Charme délicieux du jour qui s’achève ! La grande salle aux boiseries merveilleuses s’assombrissait un peu, tout juste ce qu’il faut pour regretter la clarté qui agonise et savourer l’ombre qui doucement baigne les choses. Sous le ciel gris, une brise fraîche agitait les arbres du Bois, et, penchés sur leurs machines, la tête toute tendue en avant, les jambes tirées et remontées par un ridicule mouvement de bielle, des cyclistes glissaient, poussiéreux et le front en sueur. Cependant, fixé dans le même geste, M. de Montesquiou, étranger aux vanités du dehors, parlait, le gant froissé entre les doigts :

« Ma seconde conférence traita du Voyage. J’évoquais l’image de tous ceux que la nostalgie des pays lointains et des espaces dévorés par les courses hasardeuses avait troublés, et de ceux aussi dont la tendresse calme des lentes pérégrinations, à petites journées et au hasard de la fantaisie, avait ému le cœur : Heine, Vigny, Baudelaire, et moi-même je dis ce que j’avais vu. Puis je dissertai du Mystère, le mystère dans l’art et la nature, et du Nocturne, le mystère dans la vie et dans l’âme. C’étaient là des sujets qui réalisaient absolument les pensées les plus contraires au caractère de ceux qui me recevaient, c’est pourquoi sans doute ils furent écoutés avec tant de faveur. Dès lors, j’étais victorieux, et quand, les jeudis suivants, je me complus à des variations infinies et habiles sur Le Temple, où j’étudiais l’élan universel de l’humanité vers le divin, sur L’Écrin, où je causais des pierres, êtres vivants et magnifiques, sur Le Jardin, où je composais un bouquet à la gloire de toutes les fleurs, j’eus la joie de sentir que mon auditoire m’appartenait. Aussi je compte bien retourner là-bas, mais, cette fois, à Washington, d’où je rayonnerai. »

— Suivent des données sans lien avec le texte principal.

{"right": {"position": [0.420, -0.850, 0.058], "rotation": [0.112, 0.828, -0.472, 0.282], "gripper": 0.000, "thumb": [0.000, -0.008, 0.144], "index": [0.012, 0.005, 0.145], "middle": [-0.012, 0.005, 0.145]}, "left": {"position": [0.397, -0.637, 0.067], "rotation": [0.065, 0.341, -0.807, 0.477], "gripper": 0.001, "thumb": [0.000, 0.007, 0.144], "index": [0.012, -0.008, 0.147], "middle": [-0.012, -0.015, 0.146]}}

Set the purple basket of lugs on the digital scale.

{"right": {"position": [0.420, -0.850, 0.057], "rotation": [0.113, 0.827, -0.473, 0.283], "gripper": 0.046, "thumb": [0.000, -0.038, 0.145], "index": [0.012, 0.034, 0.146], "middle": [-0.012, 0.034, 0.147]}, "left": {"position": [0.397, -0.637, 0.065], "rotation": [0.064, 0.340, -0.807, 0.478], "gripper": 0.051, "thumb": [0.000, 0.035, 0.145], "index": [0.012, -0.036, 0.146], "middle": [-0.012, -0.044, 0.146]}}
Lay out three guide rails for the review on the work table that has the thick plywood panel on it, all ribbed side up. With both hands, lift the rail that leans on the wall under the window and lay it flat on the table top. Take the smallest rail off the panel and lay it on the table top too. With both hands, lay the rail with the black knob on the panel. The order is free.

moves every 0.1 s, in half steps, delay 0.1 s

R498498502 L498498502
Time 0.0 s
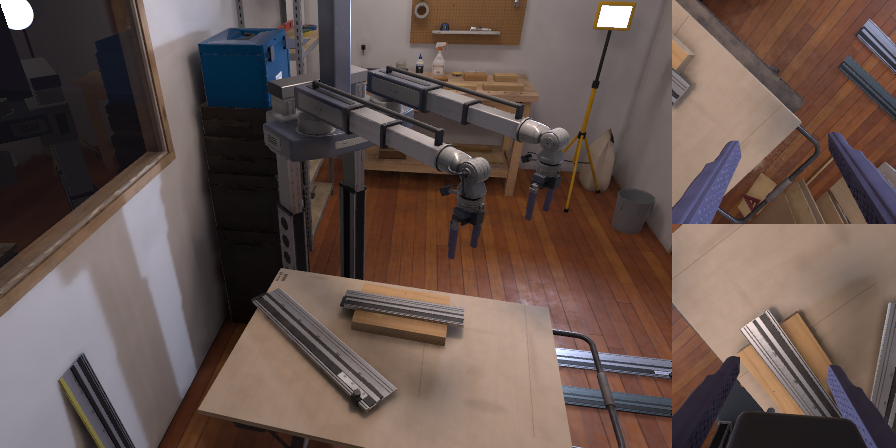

M. de Montesquiou se leva, et nous l’imitâmes et, sans doute afin d’éviter les applaudissements et les éloges dont nous brûlions de le remercier, il nous pria de le suivre. Nous obéîmes et, durant une heure, il nous promena ainsi, cicérone bienveillant et séduisant, à travers les richesses entassées à tous les étages, splendeurs et délicatesses d’Europe et du Japon, disposées et ordonnées selon le goût le plus sûr, le plus fin et le plus harmonieux. C’est tout un livre qu’il faudrait pour décrire ce musée incomparable. Enfin, après avoir tout visité, nous arrivâmes dans une petite chambre où la lumière ne pénétrait que par une étroite et basse fenêtre. Les murs étaient couverts de portraits et de photographies et, sur des coussins de velours et de soie, sous l’abri des vitrines, des moulages reposaient. On eût dit une chapelle discrète et amoureuse, où un amant aurait réuni les chers souvenirs de celle qu’il adora et que la mort emporta. N’était-ce pas, d’ailleurs, la vérité ? Tout ici glorifiait celle qui avait été Mme  de Castiglione, la reine du second empire, qui, devenue vieille, interdit à la clarté du jour d’entrer dans sa demeure, afin qu’elle ne vît jamais ses rides ni ses cheveux blancs. Pieusement, M. de Montesquiou avait recueilli là tout ce qu’il avait pu découvrir et posséder d’elle-même. Nos yeux avides s’émurent devant les portraits, fidèles reproducteurs de sa beauté évanouie, et nos mains tremblantes saisirent les plâtres qui moulaient son bras long et frêle, ses pieds fins et délicats, les mules chatoyantes qui les avaient délassés de la fatigue, le collier qui avait caressé son cou, et les bagues qui avaient embrassé ses doigts. Nulle parole ne s’échappait de nos lèvres ; le silence seul pouvait exprimer l’étrange et profonde émotion qui nous envahissait devant cet autel qui était aussi un tombeau.